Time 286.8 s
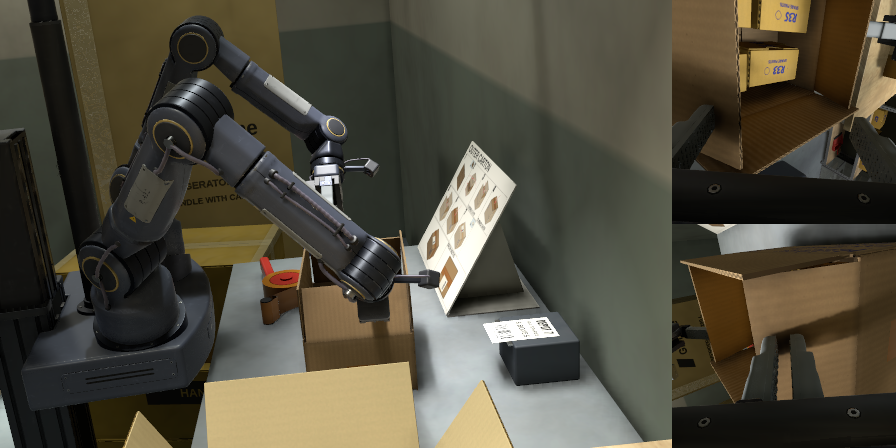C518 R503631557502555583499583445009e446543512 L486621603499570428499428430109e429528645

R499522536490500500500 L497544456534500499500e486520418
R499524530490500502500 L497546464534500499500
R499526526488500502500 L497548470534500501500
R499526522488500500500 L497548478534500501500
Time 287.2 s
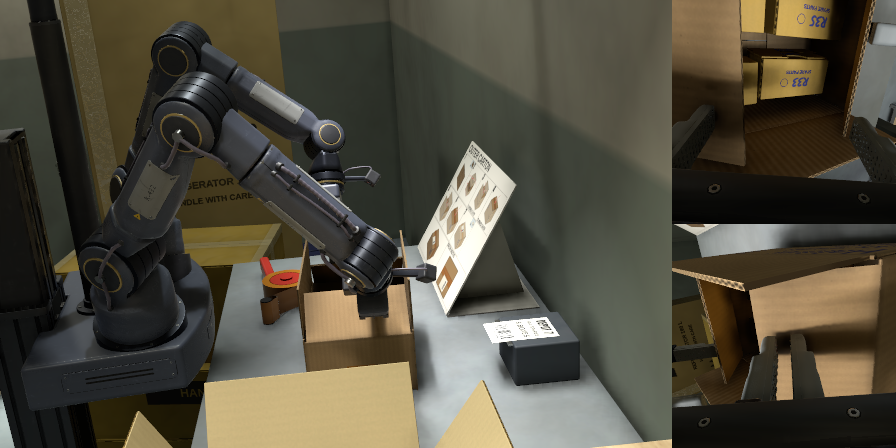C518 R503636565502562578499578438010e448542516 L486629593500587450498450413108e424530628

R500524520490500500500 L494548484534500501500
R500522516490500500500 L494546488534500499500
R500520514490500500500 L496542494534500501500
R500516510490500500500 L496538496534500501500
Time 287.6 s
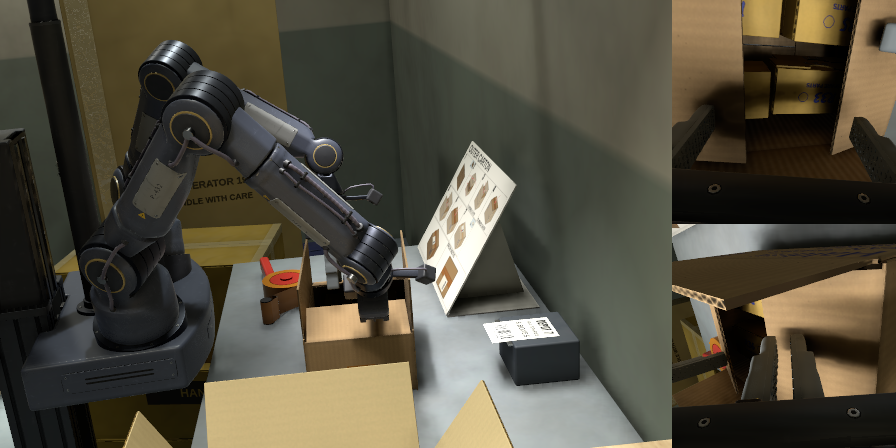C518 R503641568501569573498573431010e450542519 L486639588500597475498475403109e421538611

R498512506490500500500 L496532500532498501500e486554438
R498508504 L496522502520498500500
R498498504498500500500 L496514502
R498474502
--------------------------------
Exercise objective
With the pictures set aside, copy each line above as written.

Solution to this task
Time 286.8 s
C518 R503631557502555583499583445009e446543512 L486621603499570428499428430109e429528645

R499522536490500500500 L497544456534500499500e486520418
R499524530490500502500 L497546464534500499500
R499526526488500502500 L497548470534500501500
R499526522488500500500 L497548478534500501500
Time 287.2 s
C518 R503636565502562578499578438010e448542516 L486629593500587450498450413108e424530628

R500524520490500500500 L494548484534500501500
R500522516490500500500 L494546488534500499500
R500520514490500500500 L496542494534500501500
R500516510490500500500 L496538496534500501500
Time 287.6 s
C518 R503641568501569573498573431010e450542519 L486639588500597475498475403109e421538611

R498512506490500500500 L496532500532498501500e486554438
R498508504 L496522502520498500500
R498498504498500500500 L496514502
R498474502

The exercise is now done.